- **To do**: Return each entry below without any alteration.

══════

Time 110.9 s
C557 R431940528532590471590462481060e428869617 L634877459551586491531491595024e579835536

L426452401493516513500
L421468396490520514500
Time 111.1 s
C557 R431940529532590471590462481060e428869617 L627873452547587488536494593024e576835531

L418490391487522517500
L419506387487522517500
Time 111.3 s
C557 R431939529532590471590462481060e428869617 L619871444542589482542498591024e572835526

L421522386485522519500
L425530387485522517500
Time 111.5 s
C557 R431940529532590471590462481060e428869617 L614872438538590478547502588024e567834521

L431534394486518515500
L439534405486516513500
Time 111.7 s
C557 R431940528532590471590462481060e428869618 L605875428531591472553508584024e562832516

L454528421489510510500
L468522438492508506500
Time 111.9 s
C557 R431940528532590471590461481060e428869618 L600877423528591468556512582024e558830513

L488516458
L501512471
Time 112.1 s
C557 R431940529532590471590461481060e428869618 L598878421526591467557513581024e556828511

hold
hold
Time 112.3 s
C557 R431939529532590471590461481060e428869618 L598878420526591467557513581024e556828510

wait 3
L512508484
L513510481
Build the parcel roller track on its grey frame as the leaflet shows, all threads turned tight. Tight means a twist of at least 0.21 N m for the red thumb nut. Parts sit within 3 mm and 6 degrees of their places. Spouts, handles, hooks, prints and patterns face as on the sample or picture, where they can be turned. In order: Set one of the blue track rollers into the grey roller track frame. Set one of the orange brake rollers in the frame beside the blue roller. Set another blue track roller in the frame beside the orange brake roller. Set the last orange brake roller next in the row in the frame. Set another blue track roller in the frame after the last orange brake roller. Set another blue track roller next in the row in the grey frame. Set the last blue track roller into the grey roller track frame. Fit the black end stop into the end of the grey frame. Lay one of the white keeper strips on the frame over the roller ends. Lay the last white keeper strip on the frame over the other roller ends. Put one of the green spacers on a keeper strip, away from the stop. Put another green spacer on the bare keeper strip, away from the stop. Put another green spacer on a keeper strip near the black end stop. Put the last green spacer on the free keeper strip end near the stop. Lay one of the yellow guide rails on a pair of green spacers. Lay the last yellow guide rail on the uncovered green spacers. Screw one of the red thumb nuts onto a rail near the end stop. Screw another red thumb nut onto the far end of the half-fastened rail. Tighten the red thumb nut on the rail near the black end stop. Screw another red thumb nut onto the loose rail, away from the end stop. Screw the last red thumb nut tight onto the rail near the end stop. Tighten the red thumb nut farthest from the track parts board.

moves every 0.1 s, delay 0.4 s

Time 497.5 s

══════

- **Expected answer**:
Time 110.9 s
C557 R431940528532590471590462481060e428869617 L634877459551586491531491595024e579835536

L426452401493516513500
L421468396490520514500
Time 111.1 s
C557 R431940529532590471590462481060e428869617 L627873452547587488536494593024e576835531

L418490391487522517500
L419506387487522517500
Time 111.3 s
C557 R431939529532590471590462481060e428869617 L619871444542589482542498591024e572835526

L421522386485522519500
L425530387485522517500
Time 111.5 s
C557 R431940529532590471590462481060e428869617 L614872438538590478547502588024e567834521

L431534394486518515500
L439534405486516513500
Time 111.7 s
C557 R431940528532590471590462481060e428869618 L605875428531591472553508584024e562832516

L454528421489510510500
L468522438492508506500
Time 111.9 s
C557 R431940528532590471590461481060e428869618 L600877423528591468556512582024e558830513

L488516458
L501512471
Time 112.1 s
C557 R431940529532590471590461481060e428869618 L598878421526591467557513581024e556828511

hold
hold
Time 112.3 s
C557 R431939529532590471590461481060e428869618 L598878420526591467557513581024e556828510

wait 3
L512508484
L513510481
Build the parcel roller track on its grey frame as the leaflet shows, all threads turned tight. Tight means a twist of at least 0.21 N m for the red thumb nut. Parts sit within 3 mm and 6 degrees of their places. Spouts, handles, hooks, prints and patterns face as on the sample or picture, where they can be turned. In order: Set one of the blue track rollers into the grey roller track frame. Set one of the orange brake rollers in the frame beside the blue roller. Set another blue track roller in the frame beside the orange brake roller. Set the last orange brake roller next in the row in the frame. Set another blue track roller in the frame after the last orange brake roller. Set another blue track roller next in the row in the grey frame. Set the last blue track roller into the grey roller track frame. Fit the black end stop into the end of the grey frame. Lay one of the white keeper strips on the frame over the roller ends. Lay the last white keeper strip on the frame over the other roller ends. Put one of the green spacers on a keeper strip, away from the stop. Put another green spacer on the bare keeper strip, away from the stop. Put another green spacer on a keeper strip near the black end stop. Put the last green spacer on the free keeper strip end near the stop. Lay one of the yellow guide rails on a pair of green spacers. Lay the last yellow guide rail on the uncovered green spacers. Screw one of the red thumb nuts onto a rail near the end stop. Screw another red thumb nut onto the far end of the half-fastened rail. Tighten the red thumb nut on the rail near the black end stop. Screw another red thumb nut onto the loose rail, away from the end stop. Screw the last red thumb nut tight onto the rail near the end stop. Tighten the red thumb nut farthest from the track parts board.

moves every 0.1 s, delay 0.4 s

Time 497.5 s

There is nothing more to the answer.